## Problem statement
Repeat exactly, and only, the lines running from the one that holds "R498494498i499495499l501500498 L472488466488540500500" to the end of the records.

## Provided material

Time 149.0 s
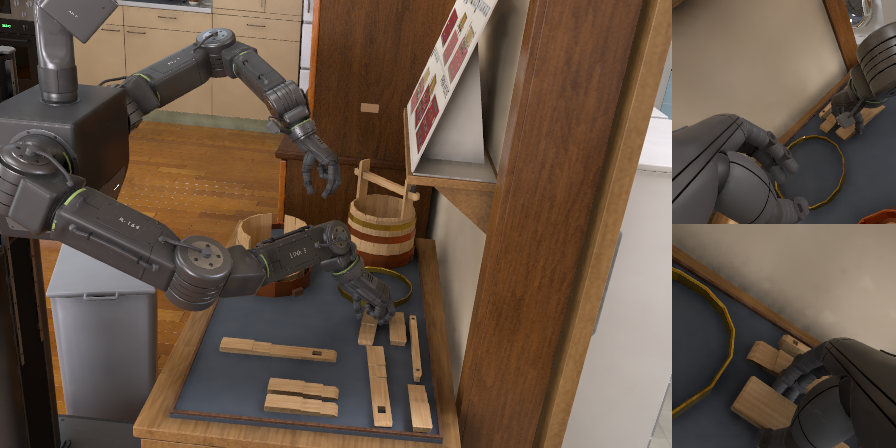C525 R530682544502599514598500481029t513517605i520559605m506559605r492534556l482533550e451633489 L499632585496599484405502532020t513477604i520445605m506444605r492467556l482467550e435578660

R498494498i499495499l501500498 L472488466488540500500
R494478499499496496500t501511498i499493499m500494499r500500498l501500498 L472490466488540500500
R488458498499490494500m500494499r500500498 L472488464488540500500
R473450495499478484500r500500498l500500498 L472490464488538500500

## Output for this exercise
R498494498i499495499l501500498 L472488466488540500500
R494478499499496496500t501511498i499493499m500494499r500500498l501500498 L472490466488540500500
R488458498499490494500m500494499r500500498 L472488464488540500500
R473450495499478484500r500500498l500500498 L472490464488538500500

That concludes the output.